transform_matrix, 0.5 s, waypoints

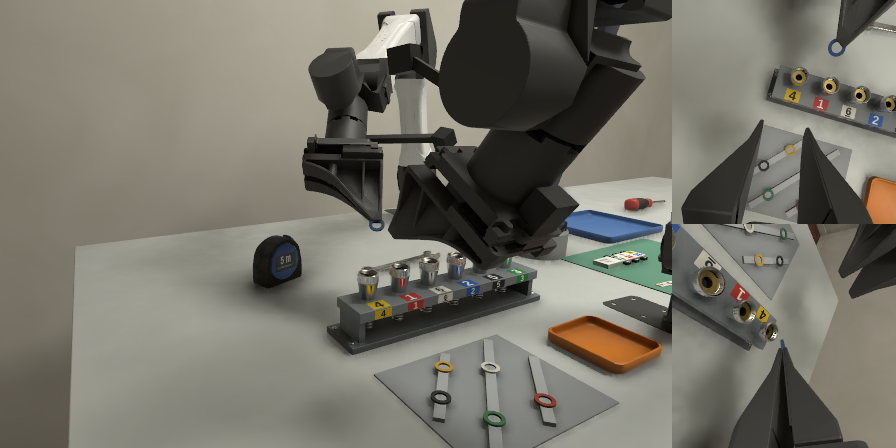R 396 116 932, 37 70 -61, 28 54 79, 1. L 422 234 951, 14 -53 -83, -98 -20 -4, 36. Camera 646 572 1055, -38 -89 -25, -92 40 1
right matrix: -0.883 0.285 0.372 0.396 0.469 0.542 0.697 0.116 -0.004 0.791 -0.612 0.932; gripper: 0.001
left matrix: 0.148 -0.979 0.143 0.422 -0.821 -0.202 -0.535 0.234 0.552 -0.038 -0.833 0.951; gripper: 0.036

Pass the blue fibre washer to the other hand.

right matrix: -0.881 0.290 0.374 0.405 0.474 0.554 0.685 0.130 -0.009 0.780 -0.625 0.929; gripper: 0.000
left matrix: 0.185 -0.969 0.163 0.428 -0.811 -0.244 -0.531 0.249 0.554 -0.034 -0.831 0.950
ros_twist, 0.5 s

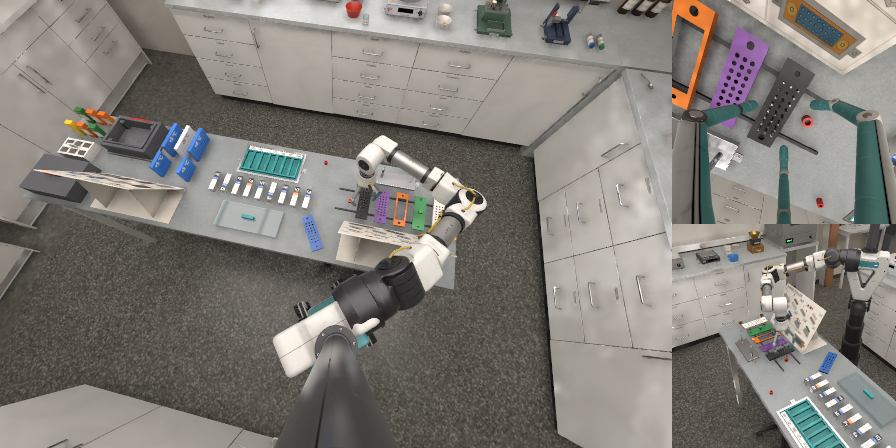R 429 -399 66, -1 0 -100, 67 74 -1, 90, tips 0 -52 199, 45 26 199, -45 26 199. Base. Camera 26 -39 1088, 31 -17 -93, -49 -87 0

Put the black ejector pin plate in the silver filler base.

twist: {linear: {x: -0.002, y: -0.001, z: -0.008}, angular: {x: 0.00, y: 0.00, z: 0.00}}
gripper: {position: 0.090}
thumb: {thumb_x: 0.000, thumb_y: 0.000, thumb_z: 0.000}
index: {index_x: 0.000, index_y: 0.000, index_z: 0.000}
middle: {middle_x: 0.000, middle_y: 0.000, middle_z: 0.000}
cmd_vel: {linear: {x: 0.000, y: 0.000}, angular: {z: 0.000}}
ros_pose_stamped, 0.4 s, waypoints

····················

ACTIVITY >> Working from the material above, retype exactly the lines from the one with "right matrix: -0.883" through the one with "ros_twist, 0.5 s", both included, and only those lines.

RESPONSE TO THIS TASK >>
right matrix: -0.883 0.285 0.372 0.396 0.469 0.542 0.697 0.116 -0.004 0.791 -0.612 0.932; gripper: 0.001
left matrix: 0.148 -0.979 0.143 0.422 -0.821 -0.202 -0.535 0.234 0.552 -0.038 -0.833 0.951; gripper: 0.036

Pass the blue fibre washer to the other hand.

right matrix: -0.881 0.290 0.374 0.405 0.474 0.554 0.685 0.130 -0.009 0.780 -0.625 0.929; gripper: 0.000
left matrix: 0.185 -0.969 0.163 0.428 -0.811 -0.244 -0.531 0.249 0.554 -0.034 -0.831 0.950
ros_twist, 0.5 s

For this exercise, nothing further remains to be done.